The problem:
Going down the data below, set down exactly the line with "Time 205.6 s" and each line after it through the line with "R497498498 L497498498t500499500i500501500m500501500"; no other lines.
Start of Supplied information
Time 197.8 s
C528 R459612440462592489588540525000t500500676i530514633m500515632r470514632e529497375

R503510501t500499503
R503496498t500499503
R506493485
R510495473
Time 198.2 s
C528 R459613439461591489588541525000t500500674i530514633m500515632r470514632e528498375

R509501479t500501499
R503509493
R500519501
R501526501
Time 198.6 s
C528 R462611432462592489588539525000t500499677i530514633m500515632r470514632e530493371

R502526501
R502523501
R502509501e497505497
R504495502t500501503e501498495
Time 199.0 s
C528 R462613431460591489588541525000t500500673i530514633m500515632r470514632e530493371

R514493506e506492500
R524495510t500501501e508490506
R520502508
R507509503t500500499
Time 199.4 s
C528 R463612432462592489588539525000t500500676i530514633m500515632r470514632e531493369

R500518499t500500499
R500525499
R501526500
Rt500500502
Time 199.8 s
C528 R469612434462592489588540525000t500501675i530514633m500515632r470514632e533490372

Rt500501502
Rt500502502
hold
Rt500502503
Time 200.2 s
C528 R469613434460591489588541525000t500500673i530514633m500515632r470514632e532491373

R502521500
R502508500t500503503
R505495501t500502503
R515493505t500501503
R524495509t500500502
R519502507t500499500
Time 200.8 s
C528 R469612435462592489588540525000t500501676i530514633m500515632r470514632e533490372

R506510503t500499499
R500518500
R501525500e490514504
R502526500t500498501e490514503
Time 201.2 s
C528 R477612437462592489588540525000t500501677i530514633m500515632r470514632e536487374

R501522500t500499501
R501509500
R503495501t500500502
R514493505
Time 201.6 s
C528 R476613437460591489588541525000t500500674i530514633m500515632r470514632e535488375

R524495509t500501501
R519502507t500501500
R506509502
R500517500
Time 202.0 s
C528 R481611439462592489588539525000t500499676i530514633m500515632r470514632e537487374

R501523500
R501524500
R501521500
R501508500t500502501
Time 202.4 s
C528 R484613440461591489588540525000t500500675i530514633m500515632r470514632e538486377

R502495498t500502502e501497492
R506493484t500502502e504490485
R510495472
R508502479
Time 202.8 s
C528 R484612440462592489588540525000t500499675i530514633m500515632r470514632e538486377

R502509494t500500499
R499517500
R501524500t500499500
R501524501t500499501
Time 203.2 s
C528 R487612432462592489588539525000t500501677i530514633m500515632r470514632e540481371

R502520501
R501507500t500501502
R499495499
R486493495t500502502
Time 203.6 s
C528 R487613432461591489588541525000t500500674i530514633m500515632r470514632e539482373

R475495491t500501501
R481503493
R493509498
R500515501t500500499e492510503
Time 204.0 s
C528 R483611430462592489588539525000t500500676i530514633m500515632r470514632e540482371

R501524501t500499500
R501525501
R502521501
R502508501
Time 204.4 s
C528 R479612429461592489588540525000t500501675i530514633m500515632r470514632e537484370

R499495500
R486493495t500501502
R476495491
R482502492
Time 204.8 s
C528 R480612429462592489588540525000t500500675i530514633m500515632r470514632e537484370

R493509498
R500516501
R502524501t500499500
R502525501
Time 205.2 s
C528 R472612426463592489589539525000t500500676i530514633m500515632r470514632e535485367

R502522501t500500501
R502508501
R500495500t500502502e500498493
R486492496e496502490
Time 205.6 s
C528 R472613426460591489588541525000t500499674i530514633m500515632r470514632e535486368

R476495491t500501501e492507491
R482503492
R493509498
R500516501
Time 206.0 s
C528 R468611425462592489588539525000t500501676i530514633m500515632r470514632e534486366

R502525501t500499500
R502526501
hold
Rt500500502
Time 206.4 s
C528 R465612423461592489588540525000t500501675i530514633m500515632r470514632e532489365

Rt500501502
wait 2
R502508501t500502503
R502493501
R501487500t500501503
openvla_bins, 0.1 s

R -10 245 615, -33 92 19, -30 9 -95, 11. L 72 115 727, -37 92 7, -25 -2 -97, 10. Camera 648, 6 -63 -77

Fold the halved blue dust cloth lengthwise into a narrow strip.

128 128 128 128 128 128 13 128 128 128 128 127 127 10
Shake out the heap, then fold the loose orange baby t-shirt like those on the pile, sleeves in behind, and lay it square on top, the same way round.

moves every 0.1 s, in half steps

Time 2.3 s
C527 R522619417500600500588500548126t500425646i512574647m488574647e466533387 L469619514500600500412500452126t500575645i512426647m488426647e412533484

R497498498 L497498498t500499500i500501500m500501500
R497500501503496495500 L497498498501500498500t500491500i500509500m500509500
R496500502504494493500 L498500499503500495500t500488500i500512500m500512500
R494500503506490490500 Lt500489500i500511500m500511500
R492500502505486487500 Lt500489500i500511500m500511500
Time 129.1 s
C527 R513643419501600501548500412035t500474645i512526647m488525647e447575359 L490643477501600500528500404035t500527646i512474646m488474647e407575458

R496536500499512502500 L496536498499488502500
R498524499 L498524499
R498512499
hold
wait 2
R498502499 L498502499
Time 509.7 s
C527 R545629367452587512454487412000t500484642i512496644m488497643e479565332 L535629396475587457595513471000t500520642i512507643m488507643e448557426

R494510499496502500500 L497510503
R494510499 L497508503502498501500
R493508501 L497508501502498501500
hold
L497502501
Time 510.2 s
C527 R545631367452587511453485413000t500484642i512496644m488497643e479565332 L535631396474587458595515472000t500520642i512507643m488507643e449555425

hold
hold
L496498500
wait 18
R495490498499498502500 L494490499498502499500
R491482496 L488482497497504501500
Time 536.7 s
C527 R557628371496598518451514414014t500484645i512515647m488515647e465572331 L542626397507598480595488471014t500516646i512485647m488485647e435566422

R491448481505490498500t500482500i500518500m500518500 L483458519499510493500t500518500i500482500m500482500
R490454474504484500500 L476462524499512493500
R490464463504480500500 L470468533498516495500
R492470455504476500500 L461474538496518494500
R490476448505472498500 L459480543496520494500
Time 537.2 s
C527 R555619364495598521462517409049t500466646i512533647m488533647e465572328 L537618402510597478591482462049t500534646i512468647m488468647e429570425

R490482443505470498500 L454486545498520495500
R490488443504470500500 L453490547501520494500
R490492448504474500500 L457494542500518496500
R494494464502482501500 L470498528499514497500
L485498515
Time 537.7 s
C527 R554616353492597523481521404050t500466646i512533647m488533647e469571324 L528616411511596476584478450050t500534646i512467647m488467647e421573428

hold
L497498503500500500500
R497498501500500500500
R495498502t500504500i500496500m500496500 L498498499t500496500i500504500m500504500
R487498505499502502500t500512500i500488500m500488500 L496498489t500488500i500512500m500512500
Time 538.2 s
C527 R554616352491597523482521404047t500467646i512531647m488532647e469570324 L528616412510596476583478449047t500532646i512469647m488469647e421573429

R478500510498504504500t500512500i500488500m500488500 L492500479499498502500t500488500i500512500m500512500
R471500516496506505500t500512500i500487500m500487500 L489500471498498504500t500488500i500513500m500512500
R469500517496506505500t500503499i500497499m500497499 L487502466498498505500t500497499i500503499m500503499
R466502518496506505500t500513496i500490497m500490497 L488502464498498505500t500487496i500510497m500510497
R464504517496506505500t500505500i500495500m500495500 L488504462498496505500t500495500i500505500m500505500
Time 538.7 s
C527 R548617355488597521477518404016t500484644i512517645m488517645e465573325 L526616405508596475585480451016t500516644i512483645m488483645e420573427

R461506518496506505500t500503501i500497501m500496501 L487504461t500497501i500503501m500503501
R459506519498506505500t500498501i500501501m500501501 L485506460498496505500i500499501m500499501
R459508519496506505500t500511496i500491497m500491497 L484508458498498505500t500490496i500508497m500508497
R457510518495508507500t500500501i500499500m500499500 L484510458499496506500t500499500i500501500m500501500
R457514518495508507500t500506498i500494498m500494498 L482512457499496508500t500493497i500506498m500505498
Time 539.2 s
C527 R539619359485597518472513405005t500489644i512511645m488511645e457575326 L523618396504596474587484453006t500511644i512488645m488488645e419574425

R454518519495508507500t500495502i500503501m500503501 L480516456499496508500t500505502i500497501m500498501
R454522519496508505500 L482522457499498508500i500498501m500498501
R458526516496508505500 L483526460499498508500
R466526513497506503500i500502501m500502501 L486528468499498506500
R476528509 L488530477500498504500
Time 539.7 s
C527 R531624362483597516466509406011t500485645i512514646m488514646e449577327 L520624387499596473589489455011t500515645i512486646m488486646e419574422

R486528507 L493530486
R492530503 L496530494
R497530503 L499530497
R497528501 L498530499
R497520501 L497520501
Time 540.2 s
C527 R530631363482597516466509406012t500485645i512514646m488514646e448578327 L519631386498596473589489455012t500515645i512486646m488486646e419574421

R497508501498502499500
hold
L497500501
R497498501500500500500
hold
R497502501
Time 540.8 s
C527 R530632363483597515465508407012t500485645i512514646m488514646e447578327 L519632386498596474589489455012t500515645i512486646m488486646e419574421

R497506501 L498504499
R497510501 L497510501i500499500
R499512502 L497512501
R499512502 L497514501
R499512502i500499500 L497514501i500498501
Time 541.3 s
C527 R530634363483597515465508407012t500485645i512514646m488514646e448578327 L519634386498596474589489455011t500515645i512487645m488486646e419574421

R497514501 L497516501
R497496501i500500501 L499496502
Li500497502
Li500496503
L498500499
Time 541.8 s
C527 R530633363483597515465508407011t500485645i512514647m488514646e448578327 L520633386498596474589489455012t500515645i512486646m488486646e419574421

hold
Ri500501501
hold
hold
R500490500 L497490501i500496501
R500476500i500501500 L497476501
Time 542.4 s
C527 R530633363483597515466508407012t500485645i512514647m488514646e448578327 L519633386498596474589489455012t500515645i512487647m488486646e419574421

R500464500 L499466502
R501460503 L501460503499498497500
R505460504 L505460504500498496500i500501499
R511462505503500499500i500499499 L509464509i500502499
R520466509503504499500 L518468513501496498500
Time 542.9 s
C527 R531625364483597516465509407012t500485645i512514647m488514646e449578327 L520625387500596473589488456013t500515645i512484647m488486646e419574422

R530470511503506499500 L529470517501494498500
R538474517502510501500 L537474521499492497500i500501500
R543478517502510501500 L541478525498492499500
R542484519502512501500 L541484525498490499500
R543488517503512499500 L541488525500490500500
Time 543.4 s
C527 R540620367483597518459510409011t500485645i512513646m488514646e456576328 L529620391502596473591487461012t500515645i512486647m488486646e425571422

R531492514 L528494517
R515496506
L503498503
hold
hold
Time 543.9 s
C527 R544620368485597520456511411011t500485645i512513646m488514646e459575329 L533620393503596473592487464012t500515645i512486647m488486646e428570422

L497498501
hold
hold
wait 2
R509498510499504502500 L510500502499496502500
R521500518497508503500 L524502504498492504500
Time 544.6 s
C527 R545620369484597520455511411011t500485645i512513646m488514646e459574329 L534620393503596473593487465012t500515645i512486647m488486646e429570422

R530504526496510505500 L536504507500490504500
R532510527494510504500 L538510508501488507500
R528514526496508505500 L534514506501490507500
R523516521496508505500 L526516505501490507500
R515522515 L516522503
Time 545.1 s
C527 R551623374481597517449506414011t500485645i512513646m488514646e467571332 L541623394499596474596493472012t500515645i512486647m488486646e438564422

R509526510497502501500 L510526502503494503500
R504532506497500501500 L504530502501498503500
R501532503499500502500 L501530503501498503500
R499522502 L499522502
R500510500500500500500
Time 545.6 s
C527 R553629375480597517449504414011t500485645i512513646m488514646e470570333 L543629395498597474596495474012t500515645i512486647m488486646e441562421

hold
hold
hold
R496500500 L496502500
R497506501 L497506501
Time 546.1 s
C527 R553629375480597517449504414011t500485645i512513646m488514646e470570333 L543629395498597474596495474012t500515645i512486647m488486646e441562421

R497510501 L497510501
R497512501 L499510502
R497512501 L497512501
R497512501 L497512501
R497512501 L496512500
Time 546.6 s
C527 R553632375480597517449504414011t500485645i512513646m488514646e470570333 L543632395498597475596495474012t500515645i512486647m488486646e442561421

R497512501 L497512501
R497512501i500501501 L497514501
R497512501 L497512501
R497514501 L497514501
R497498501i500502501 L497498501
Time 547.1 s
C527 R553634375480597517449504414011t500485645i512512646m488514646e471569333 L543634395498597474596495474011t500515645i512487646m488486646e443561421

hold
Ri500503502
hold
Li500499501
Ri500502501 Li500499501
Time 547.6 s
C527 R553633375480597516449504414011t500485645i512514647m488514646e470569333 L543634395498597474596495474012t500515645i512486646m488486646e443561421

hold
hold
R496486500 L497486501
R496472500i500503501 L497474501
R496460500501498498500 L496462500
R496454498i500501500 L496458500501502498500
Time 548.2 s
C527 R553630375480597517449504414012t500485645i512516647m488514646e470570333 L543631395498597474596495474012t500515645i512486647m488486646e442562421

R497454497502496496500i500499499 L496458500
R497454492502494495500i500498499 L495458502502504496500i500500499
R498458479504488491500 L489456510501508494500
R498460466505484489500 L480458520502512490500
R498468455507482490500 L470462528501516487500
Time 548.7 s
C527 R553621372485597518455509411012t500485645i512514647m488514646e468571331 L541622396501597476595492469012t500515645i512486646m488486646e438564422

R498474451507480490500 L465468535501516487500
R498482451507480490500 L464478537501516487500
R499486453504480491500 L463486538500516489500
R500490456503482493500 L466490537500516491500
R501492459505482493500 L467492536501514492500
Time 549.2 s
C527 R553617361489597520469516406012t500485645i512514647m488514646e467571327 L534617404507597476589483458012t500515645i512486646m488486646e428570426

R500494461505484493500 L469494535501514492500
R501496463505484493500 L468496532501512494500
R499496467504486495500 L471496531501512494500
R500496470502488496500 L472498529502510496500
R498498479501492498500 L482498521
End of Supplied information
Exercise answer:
Time 205.6 s
C528 R472613426460591489588541525000t500499674i530514633m500515632r470514632e535486368

R476495491t500501501e492507491
R482503492
R493509498
R500516501
Time 206.0 s
C528 R468611425462592489588539525000t500501676i530514633m500515632r470514632e534486366

R502525501t500499500
R502526501
hold
Rt500500502
Time 206.4 s
C528 R465612423461592489588540525000t500501675i530514633m500515632r470514632e532489365

Rt500501502
wait 2
R502508501t500502503
R502493501
R501487500t500501503
openvla_bins, 0.1 s

R -10 245 615, -33 92 19, -30 9 -95, 11. L 72 115 727, -37 92 7, -25 -2 -97, 10. Camera 648, 6 -63 -77

Fold the halved blue dust cloth lengthwise into a narrow strip.

128 128 128 128 128 128 13 128 128 128 128 127 127 10
Shake out the heap, then fold the loose orange baby t-shirt like those on the pile, sleeves in behind, and lay it square on top, the same way round.

moves every 0.1 s, in half steps

Time 2.3 s
C527 R522619417500600500588500548126t500425646i512574647m488574647e466533387 L469619514500600500412500452126t500575645i512426647m488426647e412533484

R497498498 L497498498t500499500i500501500m500501500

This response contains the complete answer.